NIM : 1904551499
Kelas : Z
UAS : Gender dalam Hukum
Dosen : Ni Nyoman Sukerti
2. Patrilinial yaitu sistem kekerabatan yang menarik garis keturunan dari garis laki-laki
(ayah), sistem ini dianut di Bali, Tapanuli, Lampung, dll. Laki-laki berkedudukan
sebagai ahli waris, sedangkan kaum perempuan justru sebaliknya tidak sebagai ahli
waris. Contohnya pada masyarakat patrilinial di Bali dikenal perkawinan nyeburin
(nyentana) sehingga menjadi sama statusnya dengan status anak laki-laki.Tetapi
tetap saja perempuan tidak bisa membuat keputusan dalam keluarga. Perempuan tetap
menjalankan tugasnya sebagai ibu rumah tangga dan perempuan hanya bisa
mendapatkan ahli waris dari keluarganya.
Matrilinial yaitu sitem kekerabatan yang menarik garis keturunan dari garis
perempuan (ibu), sistem ini dianut di Sumatra Barat (Minangkabau) dll. Sistem
kekerabatan ini menempatkan status kaum perempuan yang tinggi dan disertai
dengan sistem perkawinan semendonya, dan sebagai penerus keturunan serta
dalam hukum waris juga sebagai ahli waris.
Parental yaitu sistem kekerabatan yang menarik garis keturunan dari garis laki-
laki (ayah) dan perempuan (ibu), sistem ini dianut Jawa, Madura, Sumatra Selatan
dll. Pada prinsipnya menempatkan kedudukan antara anak laki-laki dan perempuan
adalah sama dalam hal mewaris. Semua anak-anaknya baik laki-laki maupun
perempuan mempunyai kedudukan yang sama yaitu sama-sama sebagai ahli waris.
3. Peraturan yang tidak mencerminkan KKG, pasal 3 ayat (2) Undang-Undang
Republik Indonesia Nomor 1 Tahun 1974 tentang Perkawinan menentukan bahwa
“Pengadilan dapat memberi izin kepada seorang suami untuk beristeri lebih dari
seorang apabila dikehendaki oleh pihak-pihak yang bersangkutan”.
Peraturan yang mencerminkan KKG, pasal 28H ayat (2) Undang-Undang Dasar
Negara Republik Indonesia Tahun 1945 menentukan bahwa ”Setiap orang berhak
mendapat kemudahan dan perlakuan khusus untuk memperoleh kesempatan dan
manfaat yang sama guna mencapai persamaan dan keadilan”.
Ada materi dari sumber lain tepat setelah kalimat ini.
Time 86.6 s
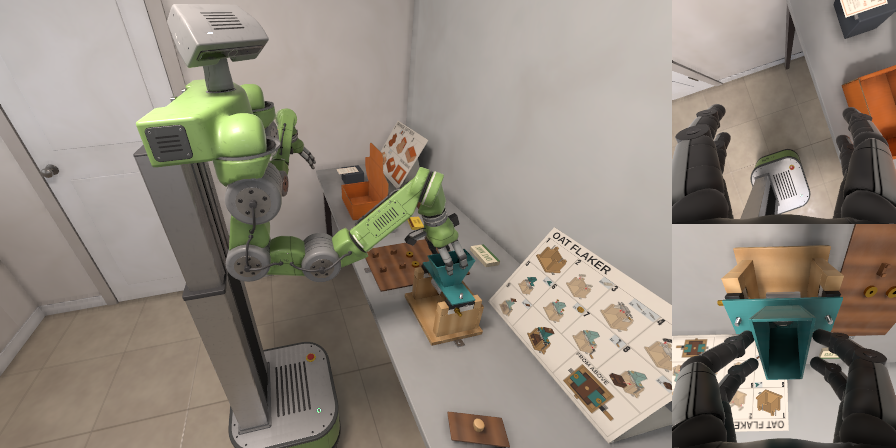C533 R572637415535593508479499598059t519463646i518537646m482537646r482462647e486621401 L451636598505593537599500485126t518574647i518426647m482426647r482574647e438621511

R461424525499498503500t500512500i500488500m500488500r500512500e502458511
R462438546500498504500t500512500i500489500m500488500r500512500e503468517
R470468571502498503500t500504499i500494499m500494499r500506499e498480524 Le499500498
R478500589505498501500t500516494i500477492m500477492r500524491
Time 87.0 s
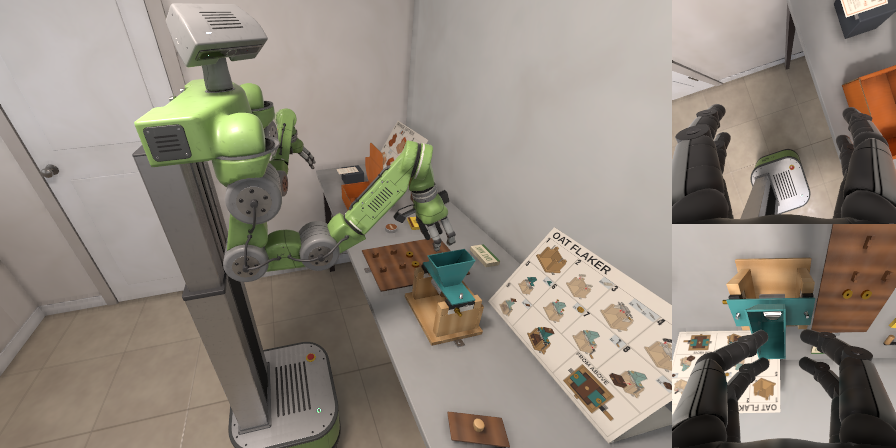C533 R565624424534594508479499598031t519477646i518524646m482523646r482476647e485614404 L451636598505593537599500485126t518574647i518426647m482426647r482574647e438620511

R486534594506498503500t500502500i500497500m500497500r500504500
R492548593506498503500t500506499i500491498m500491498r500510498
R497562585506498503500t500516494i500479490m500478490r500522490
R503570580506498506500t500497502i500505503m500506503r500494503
4. Hukum agraria adalah serangkaian kaidah dan hubungan yang mengatur hak
penguasaan atas bumi, air, ruang angkasa dan kekayaan alam yang terkandung di
dalamnya. Gender dalam Hukum Agraria, perempuan seringkali memiliki keterbatasan
dalam pengambilan keputusan atas kontrol penggunaan lahan serta hasilnya. Hak
perempuan atas tanah yang masih diatur oleh sistem hukum formal dan hukum adat
menjadi salah satu penyebabnya. Ada tiga argumen kuat yang menjadi alasan
perempuan harus memiliki hak atas tanah dan properti diantaranya, argumen
kesejahteraan, argumen kesetaraan dan pemberdayaan serta argumen praktik dan
strategis berbasis gender. Contohnya seperti kepemilikan tanah di suatu kota, dimana
laki-laki memiliki kendali atas 84% lahan yang tersedia sedangkan perempuan hanya
menguasai 16%. Adapun alasan di balik kondisi ini yakni, terbatasnya akses perempuan
terhadap informasi, akses dan partisipasi dalam proses pengambilan keputusan, fasilitas
dan saluran untuk keluhan dan mekanisme pelaporan serta terbatasnya akses
perlindungan hak perempuan. Jadi perempuan harus mendapatkan kesetaraan atas
pembagian tanah dengan laki-laki.
Hukum pajak adalah hukum yang bersifat public dalam mengatur hubungan
negara dan orang/badan hukum yang wajib untuk membayar pajak. Gender dalam
hukum pajak, setiap warga negara harus tunduk dengan hukum ini untuk menciptakan
kesejahteraan dan pembangunan yang menyeluruh bagi setiap daerah. Contohnya jika
anda pelaku usaha, anda harus tunduk pada setiap hukum perpajakan yang ada. Hitung
dan bayarlah pajak kepada negara secara rutin. Jika tidak, anda akan dikenakan denda
atau hal yang lebih serius seperti putusan pidana.